Il n’en fut pas de même des deux autres branches sorties de ce vieux tronc. La chémiatrie ou médecine chimique avait de profondes racines dans le passé de la science : elle eut d’abord un succès prodigieux, et régna sans rivale sur presque toute l’Europe. Deux hommes contribuèrent surtout à sa propagation : Van-Helmont, un des plus grands génies de la médecine, qui fit cadrer tant bien que mal la théorie des fermens avec sa doctrine des arché ou esprits vitaux ; puis Sylvius, professeur à Leyde, qui déploya un talent et des connaissances remarquables pour ramener tous les phénomènes de la vie à de simples actions chimiques. Pour lui, les parties solides de l’homme et des animaux ne font, pour ainsi dire, pas partie de l’être vivant : ce ne sont que des vases destinés à renfermer les liquides. Le corps n’est plus qu’un laboratoire ordinaire, où tout se passe comme dans les cornues et les alambics du chimiste. La digestion n’est qu’une fermentation, et le chyle qui en résulte est l’esprit volatil des alimens. La préparation des esprits vitaux dans l’encéphale est une simple distillation, et ces esprits ressemblent beaucoup à l’alcool.
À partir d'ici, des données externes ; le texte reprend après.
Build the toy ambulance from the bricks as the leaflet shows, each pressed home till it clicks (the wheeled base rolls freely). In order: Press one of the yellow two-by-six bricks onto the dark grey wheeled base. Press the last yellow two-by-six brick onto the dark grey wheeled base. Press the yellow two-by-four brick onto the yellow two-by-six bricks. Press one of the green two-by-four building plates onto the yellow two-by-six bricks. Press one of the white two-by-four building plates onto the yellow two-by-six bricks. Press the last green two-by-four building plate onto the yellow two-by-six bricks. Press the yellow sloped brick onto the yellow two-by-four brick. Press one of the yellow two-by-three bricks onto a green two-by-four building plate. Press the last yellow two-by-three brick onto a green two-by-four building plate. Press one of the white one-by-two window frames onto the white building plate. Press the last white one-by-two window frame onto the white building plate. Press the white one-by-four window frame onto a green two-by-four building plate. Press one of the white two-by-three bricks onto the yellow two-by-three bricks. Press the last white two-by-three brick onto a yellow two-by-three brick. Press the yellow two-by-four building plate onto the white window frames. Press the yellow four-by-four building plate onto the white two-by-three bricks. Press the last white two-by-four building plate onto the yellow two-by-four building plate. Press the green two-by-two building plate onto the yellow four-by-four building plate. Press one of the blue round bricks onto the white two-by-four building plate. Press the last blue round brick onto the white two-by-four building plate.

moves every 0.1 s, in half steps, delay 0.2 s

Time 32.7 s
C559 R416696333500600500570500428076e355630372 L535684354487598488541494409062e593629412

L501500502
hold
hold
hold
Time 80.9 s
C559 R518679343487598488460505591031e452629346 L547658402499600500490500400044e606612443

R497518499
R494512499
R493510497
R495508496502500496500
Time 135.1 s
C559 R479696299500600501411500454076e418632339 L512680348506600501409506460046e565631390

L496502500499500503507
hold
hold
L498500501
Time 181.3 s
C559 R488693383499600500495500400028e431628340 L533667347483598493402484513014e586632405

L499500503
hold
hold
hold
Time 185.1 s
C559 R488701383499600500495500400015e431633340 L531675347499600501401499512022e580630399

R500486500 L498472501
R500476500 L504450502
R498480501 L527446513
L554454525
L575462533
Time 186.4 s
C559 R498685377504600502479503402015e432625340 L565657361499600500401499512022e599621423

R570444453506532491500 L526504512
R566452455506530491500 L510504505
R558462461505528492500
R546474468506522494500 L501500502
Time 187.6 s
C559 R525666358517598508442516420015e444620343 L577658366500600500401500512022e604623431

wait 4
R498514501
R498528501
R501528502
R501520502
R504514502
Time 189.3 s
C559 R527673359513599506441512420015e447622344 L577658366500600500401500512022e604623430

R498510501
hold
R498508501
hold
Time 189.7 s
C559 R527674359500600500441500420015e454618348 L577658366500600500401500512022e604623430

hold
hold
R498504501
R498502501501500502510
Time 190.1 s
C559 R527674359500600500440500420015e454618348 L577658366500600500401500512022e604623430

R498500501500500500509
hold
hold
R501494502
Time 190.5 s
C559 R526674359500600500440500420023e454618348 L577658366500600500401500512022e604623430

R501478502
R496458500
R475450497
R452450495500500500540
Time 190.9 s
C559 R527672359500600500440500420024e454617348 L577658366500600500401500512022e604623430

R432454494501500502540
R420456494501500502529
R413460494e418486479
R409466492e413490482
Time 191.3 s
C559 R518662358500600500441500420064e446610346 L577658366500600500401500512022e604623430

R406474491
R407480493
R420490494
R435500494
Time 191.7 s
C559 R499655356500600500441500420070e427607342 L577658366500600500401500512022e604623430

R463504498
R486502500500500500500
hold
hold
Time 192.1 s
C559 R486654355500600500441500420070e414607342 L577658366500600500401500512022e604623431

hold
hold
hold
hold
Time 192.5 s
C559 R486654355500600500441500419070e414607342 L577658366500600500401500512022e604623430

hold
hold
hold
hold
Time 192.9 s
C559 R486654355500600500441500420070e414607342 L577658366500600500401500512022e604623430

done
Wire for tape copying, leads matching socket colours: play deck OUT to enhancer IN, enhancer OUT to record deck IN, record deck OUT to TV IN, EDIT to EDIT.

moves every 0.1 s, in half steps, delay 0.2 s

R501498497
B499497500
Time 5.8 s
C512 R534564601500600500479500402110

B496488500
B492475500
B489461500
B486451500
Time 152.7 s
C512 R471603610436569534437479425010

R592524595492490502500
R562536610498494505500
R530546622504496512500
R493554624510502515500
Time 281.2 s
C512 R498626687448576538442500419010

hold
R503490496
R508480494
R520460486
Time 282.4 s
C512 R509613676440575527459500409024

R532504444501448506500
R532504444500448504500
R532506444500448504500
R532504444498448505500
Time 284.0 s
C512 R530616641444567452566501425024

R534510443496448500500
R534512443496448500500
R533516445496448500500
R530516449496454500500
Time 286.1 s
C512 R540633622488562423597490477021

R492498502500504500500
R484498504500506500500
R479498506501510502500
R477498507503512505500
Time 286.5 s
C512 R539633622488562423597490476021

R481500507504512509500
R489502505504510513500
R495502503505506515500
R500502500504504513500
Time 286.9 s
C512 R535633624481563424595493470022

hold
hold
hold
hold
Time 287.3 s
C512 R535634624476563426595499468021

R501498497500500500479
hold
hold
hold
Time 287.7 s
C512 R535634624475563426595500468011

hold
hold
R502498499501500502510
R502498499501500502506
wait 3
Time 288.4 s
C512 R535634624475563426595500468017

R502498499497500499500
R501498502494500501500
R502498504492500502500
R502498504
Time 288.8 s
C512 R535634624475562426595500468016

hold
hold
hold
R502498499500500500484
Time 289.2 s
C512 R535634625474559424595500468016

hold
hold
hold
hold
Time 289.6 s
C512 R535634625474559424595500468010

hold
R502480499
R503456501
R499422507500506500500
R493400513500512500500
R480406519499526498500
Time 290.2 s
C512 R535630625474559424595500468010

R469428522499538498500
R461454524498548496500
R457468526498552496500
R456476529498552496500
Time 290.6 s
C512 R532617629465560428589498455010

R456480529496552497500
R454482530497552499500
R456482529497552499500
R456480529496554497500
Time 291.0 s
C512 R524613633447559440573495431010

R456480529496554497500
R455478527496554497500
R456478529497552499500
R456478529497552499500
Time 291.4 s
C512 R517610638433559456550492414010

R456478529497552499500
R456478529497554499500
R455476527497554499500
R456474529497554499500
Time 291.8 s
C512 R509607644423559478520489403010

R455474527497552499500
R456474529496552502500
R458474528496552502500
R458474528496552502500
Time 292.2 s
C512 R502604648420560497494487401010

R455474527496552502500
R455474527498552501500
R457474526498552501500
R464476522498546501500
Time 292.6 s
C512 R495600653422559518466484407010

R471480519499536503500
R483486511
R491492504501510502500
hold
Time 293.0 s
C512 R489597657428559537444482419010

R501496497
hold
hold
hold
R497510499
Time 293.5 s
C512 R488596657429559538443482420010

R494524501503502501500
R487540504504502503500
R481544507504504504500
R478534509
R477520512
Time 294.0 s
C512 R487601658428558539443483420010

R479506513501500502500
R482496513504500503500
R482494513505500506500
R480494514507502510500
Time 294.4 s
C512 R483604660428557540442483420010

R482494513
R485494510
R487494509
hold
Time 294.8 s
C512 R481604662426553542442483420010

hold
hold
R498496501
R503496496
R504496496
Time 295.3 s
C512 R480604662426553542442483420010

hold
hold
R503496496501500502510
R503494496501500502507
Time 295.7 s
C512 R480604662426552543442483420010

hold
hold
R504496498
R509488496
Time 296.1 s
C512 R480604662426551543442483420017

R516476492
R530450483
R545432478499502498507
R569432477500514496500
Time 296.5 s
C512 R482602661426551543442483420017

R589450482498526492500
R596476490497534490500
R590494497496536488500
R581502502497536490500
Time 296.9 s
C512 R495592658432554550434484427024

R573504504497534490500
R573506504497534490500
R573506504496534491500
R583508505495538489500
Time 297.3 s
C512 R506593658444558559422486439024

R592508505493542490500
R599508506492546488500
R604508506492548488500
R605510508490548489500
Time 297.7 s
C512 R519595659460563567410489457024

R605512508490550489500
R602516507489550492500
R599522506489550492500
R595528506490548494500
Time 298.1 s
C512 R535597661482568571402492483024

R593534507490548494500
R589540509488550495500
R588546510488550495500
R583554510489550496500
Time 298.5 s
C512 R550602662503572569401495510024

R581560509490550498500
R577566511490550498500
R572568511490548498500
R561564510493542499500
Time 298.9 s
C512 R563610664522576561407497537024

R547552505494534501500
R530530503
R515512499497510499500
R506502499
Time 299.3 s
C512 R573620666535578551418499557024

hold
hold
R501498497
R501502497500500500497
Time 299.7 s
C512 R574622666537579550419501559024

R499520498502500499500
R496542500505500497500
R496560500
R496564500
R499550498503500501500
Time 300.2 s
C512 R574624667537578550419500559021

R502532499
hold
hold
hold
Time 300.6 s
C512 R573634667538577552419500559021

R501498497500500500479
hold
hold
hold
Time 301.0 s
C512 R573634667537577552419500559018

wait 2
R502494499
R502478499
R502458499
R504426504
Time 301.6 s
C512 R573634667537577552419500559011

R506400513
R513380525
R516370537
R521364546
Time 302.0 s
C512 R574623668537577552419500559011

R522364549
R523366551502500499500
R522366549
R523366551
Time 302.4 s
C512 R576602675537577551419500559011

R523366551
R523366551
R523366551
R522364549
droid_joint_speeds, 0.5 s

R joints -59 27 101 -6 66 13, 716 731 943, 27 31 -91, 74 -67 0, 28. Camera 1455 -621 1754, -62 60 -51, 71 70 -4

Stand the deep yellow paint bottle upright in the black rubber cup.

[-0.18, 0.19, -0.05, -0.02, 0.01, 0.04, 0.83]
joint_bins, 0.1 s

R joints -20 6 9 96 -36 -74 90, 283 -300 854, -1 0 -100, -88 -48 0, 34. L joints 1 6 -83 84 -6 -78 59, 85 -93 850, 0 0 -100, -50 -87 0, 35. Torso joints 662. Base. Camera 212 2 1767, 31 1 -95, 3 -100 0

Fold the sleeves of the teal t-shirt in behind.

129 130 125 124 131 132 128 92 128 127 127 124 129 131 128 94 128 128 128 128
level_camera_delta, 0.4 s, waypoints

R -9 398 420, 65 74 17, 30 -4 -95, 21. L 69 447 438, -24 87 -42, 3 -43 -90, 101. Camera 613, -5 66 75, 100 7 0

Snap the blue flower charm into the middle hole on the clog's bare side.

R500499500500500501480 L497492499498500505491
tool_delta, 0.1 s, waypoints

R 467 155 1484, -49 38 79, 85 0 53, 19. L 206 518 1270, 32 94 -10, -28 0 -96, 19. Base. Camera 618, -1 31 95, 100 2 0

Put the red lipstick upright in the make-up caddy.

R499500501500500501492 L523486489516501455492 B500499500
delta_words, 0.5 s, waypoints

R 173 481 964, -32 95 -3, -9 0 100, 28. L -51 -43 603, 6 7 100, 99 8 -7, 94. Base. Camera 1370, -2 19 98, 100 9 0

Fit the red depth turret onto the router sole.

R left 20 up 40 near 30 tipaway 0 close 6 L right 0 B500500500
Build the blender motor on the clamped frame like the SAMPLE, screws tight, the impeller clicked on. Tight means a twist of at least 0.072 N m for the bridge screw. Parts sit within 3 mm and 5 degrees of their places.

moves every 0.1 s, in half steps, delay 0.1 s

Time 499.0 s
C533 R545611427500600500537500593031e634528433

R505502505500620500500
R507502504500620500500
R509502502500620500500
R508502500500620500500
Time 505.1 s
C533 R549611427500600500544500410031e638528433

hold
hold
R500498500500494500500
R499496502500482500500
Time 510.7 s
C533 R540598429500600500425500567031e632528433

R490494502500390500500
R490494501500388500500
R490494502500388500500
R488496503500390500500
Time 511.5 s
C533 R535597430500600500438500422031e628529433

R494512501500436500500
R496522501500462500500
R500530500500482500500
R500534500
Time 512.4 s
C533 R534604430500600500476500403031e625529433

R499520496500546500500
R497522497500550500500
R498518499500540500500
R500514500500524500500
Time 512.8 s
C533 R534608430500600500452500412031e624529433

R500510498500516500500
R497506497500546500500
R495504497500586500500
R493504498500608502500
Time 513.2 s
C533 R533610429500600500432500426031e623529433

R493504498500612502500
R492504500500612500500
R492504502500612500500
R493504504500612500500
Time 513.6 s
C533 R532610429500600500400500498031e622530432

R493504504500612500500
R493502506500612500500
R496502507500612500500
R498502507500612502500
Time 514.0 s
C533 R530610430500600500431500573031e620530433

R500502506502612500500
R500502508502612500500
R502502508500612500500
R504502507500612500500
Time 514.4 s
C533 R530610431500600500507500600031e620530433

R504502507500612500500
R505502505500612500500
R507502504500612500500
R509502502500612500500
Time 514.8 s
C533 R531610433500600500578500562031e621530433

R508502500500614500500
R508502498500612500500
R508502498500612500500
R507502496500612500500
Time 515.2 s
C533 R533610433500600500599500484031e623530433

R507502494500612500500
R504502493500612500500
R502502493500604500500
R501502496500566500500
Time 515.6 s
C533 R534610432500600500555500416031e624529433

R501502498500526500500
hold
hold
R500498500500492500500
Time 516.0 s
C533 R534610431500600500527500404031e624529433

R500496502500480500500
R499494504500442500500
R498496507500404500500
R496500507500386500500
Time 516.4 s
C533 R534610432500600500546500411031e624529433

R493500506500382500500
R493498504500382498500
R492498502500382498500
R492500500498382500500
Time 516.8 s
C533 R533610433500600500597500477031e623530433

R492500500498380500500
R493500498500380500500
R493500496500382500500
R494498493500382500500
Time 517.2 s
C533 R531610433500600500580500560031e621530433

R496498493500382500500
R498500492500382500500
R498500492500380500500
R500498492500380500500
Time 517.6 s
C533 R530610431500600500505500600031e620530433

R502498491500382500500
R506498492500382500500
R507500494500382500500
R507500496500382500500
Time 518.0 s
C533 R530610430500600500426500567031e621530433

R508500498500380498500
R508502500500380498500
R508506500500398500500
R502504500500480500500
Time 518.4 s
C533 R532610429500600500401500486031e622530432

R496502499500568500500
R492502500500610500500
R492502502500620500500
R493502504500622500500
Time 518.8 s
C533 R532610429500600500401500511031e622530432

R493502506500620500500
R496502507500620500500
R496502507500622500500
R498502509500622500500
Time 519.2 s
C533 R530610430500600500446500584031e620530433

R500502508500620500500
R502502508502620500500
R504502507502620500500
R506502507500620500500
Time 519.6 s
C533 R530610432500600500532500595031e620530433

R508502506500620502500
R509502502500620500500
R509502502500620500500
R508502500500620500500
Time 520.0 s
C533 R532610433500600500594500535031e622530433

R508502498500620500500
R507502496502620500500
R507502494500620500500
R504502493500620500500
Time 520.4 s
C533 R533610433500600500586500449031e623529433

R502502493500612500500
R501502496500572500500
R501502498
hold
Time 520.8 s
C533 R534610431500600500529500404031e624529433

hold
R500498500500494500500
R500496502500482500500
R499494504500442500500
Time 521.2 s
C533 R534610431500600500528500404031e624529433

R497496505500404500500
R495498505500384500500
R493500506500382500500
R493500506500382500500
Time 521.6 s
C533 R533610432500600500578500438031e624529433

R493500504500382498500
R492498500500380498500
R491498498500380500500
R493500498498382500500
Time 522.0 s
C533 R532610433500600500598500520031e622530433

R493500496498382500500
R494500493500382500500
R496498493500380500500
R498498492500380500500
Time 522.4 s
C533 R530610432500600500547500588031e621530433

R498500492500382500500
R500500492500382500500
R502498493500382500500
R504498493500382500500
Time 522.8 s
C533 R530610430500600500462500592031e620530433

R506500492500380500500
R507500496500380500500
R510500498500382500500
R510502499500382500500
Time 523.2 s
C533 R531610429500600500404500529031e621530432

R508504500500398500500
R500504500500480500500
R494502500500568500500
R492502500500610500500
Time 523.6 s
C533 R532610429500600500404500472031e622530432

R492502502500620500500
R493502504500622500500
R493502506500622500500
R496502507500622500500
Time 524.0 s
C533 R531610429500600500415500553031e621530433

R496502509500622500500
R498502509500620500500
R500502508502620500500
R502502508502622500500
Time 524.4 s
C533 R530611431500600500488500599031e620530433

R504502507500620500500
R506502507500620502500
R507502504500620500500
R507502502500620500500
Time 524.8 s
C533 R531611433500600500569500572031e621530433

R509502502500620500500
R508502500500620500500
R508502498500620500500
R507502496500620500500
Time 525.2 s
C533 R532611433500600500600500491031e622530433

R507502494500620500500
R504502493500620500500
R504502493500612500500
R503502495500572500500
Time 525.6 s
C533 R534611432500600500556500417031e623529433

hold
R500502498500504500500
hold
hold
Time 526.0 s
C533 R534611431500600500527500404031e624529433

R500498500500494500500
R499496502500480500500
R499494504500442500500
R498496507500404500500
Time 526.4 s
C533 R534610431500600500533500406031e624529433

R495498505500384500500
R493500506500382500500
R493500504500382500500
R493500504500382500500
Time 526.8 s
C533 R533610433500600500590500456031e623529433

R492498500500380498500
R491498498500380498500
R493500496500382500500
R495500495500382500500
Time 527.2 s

Les mouvemens du sang sont produits par l’effervescence du sel volatil huileux de la bile et de l’acide dulcifié de la lymphe ; cette effervescence se passe dans le cœur et développe la chaleur vitale qui atténue le sang et le rend propre à circuler, etc… La thérapeutique de Sylvius était parfaitement d’accord avec cette physiologie. Pour lui, l’art de guérir se réduisait à neutraliser l’âcreté acide ou alcaline, cause unique de toutes les maladies. L’université de Paris, Riolan à sa tête, combattit à outrance ces doctrines absurdes, et parvint à garantir presque toute la France d’un envahissement qui menaçait de devenir général.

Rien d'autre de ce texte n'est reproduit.